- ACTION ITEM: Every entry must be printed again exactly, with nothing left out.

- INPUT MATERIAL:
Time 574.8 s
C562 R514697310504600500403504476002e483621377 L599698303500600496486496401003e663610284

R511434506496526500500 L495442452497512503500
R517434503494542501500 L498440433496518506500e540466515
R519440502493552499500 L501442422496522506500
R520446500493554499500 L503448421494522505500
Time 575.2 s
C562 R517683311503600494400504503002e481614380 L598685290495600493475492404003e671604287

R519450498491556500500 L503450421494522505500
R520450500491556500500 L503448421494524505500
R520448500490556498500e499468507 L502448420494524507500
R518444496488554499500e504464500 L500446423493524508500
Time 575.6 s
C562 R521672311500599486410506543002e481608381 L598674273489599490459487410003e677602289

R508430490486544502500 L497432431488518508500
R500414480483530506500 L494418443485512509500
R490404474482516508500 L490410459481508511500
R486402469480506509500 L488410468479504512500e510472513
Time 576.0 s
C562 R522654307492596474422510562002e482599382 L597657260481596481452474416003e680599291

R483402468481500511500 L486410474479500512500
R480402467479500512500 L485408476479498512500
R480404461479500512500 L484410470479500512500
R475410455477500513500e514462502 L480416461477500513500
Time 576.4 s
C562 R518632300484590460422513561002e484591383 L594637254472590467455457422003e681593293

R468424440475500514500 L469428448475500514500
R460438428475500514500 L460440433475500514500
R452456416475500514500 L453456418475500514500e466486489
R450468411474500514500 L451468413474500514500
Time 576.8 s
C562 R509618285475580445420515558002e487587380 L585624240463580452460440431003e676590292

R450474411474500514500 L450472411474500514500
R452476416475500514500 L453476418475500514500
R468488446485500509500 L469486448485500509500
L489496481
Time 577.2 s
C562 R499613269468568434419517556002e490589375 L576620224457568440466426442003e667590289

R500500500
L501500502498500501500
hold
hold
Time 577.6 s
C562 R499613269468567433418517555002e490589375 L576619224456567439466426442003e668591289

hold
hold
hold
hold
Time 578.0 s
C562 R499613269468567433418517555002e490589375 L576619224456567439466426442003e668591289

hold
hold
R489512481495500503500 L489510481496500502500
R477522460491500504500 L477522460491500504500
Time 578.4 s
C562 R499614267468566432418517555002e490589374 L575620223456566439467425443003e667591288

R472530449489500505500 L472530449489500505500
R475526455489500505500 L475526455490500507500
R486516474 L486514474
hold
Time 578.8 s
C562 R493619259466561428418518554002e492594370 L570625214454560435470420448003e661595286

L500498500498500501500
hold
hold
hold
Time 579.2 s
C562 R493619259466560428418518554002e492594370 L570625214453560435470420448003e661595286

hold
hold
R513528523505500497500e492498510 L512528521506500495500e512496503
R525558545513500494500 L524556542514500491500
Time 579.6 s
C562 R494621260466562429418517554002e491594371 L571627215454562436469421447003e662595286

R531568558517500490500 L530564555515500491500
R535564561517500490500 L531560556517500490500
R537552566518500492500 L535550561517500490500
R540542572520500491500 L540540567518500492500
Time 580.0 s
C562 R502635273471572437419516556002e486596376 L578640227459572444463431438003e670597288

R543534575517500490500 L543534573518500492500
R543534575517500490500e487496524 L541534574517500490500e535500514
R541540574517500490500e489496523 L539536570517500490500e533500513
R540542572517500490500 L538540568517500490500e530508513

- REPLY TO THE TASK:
Time 574.8 s
C562 R514697310504600500403504476002e483621377 L599698303500600496486496401003e663610284

R511434506496526500500 L495442452497512503500
R517434503494542501500 L498440433496518506500e540466515
R519440502493552499500 L501442422496522506500
R520446500493554499500 L503448421494522505500
Time 575.2 s
C562 R517683311503600494400504503002e481614380 L598685290495600493475492404003e671604287

R519450498491556500500 L503450421494522505500
R520450500491556500500 L503448421494524505500
R520448500490556498500e499468507 L502448420494524507500
R518444496488554499500e504464500 L500446423493524508500
Time 575.6 s
C562 R521672311500599486410506543002e481608381 L598674273489599490459487410003e677602289

R508430490486544502500 L497432431488518508500
R500414480483530506500 L494418443485512509500
R490404474482516508500 L490410459481508511500
R486402469480506509500 L488410468479504512500e510472513
Time 576.0 s
C562 R522654307492596474422510562002e482599382 L597657260481596481452474416003e680599291

R483402468481500511500 L486410474479500512500
R480402467479500512500 L485408476479498512500
R480404461479500512500 L484410470479500512500
R475410455477500513500e514462502 L480416461477500513500
Time 576.4 s
C562 R518632300484590460422513561002e484591383 L594637254472590467455457422003e681593293

R468424440475500514500 L469428448475500514500
R460438428475500514500 L460440433475500514500
R452456416475500514500 L453456418475500514500e466486489
R450468411474500514500 L451468413474500514500
Time 576.8 s
C562 R509618285475580445420515558002e487587380 L585624240463580452460440431003e676590292

R450474411474500514500 L450472411474500514500
R452476416475500514500 L453476418475500514500
R468488446485500509500 L469486448485500509500
L489496481
Time 577.2 s
C562 R499613269468568434419517556002e490589375 L576620224457568440466426442003e667590289

R500500500
L501500502498500501500
hold
hold
Time 577.6 s
C562 R499613269468567433418517555002e490589375 L576619224456567439466426442003e668591289

hold
hold
hold
hold
Time 578.0 s
C562 R499613269468567433418517555002e490589375 L576619224456567439466426442003e668591289

hold
hold
R489512481495500503500 L489510481496500502500
R477522460491500504500 L477522460491500504500
Time 578.4 s
C562 R499614267468566432418517555002e490589374 L575620223456566439467425443003e667591288

R472530449489500505500 L472530449489500505500
R475526455489500505500 L475526455490500507500
R486516474 L486514474
hold
Time 578.8 s
C562 R493619259466561428418518554002e492594370 L570625214454560435470420448003e661595286

L500498500498500501500
hold
hold
hold
Time 579.2 s
C562 R493619259466560428418518554002e492594370 L570625214453560435470420448003e661595286

hold
hold
R513528523505500497500e492498510 L512528521506500495500e512496503
R525558545513500494500 L524556542514500491500
Time 579.6 s
C562 R494621260466562429418517554002e491594371 L571627215454562436469421447003e662595286

R531568558517500490500 L530564555515500491500
R535564561517500490500 L531560556517500490500
R537552566518500492500 L535550561517500490500
R540542572520500491500 L540540567518500492500
Time 580.0 s
C562 R502635273471572437419516556002e486596376 L578640227459572444463431438003e670597288

R543534575517500490500 L543534573518500492500
R543534575517500490500e487496524 L541534574517500490500e535500514
R541540574517500490500e489496523 L539536570517500490500e533500513
R540542572517500490500 L538540568517500490500e530508513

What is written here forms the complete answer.